Iris classifier with KNN
Iris Classifier is a program that I’m developing to apply basic knowledge on Machine Learning (currently supervised learning). So I’m using a simple and widely used database from the UCL Machine Learning Repository called Iris which brings data from 150 instances of the plant. As I’m not a expert in Botany, I used the base for training and testing, spliting it in two. A third part of the base I dedicated for testing and the rest for training. With this base, my aim is to classificate the species of a iris based on its sepal length, sepal width, petal length and petal width.
At first, I designed the problem using MLP (Multilayer Perceptron), a Artificial Neural Network model. As an Eager Learner, it builds a mathematical model for classifications, which means fast classification computing (and harder work to implement). I implemented a lot of stuff, like feedforward classification and backpropagation, but it’s still not working as good as it should be. I’ll use my middle year vacations to finish MLP implementation. However, I needed to show something working (and not kill MLP), so I decided to implement an algorithm more simple like KNN.
KNN means K-nearest-neighbors, so it uses a distance function (like euclidean distance between two points) to find the k nearest classifications to a given entry and chooses the most repeating class. It means that for each entry, the program will have to calculate the distances between the entry and each of the training entry in the dataset. It looks expensive, and it is! As a Lazy Learner, KNN does not create a mathematical model to use in classifications. Luckly the Iris database is not too long, and all the entries’ attributes are numbers, what simplifies the distance function. But if you put it in contrast with MLP, its not so refined. But it’s working perfectly as it should be.

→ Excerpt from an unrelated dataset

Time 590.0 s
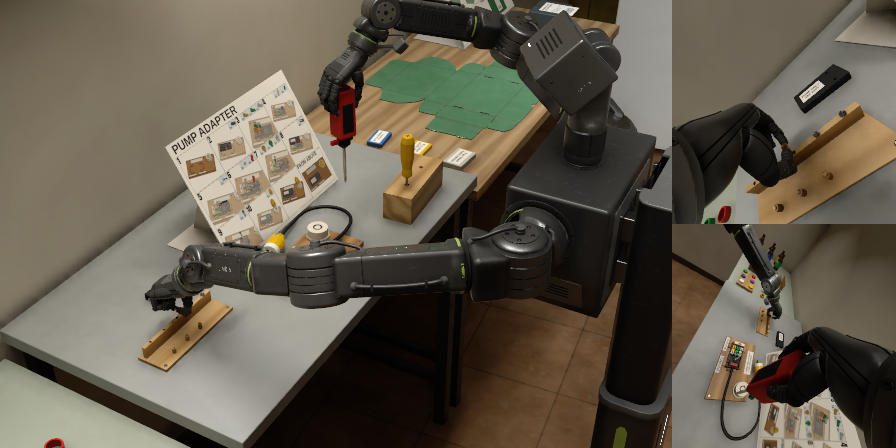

My goal is that someone who is studying supervised learning could read or run this project and clarify the concepts as they are used in pratice. Not only developers, but Data Scientists too, could use it to see how choices in algorithms and even simple parameters changes the classification performance seen in the confusion matrix at the end of the runtime. In the Iris Classifier project, I created a superclass called SupervisedLearning, where MLP, KNN and all future algorithms should inherit. There’s a Enum for each algorithm too, that I’m using in a switch. Previously, most choices should be applied on code, but now they are chosen at runtime. Future work is finish MLP (surely) and bring more configuration parameters to algorithms.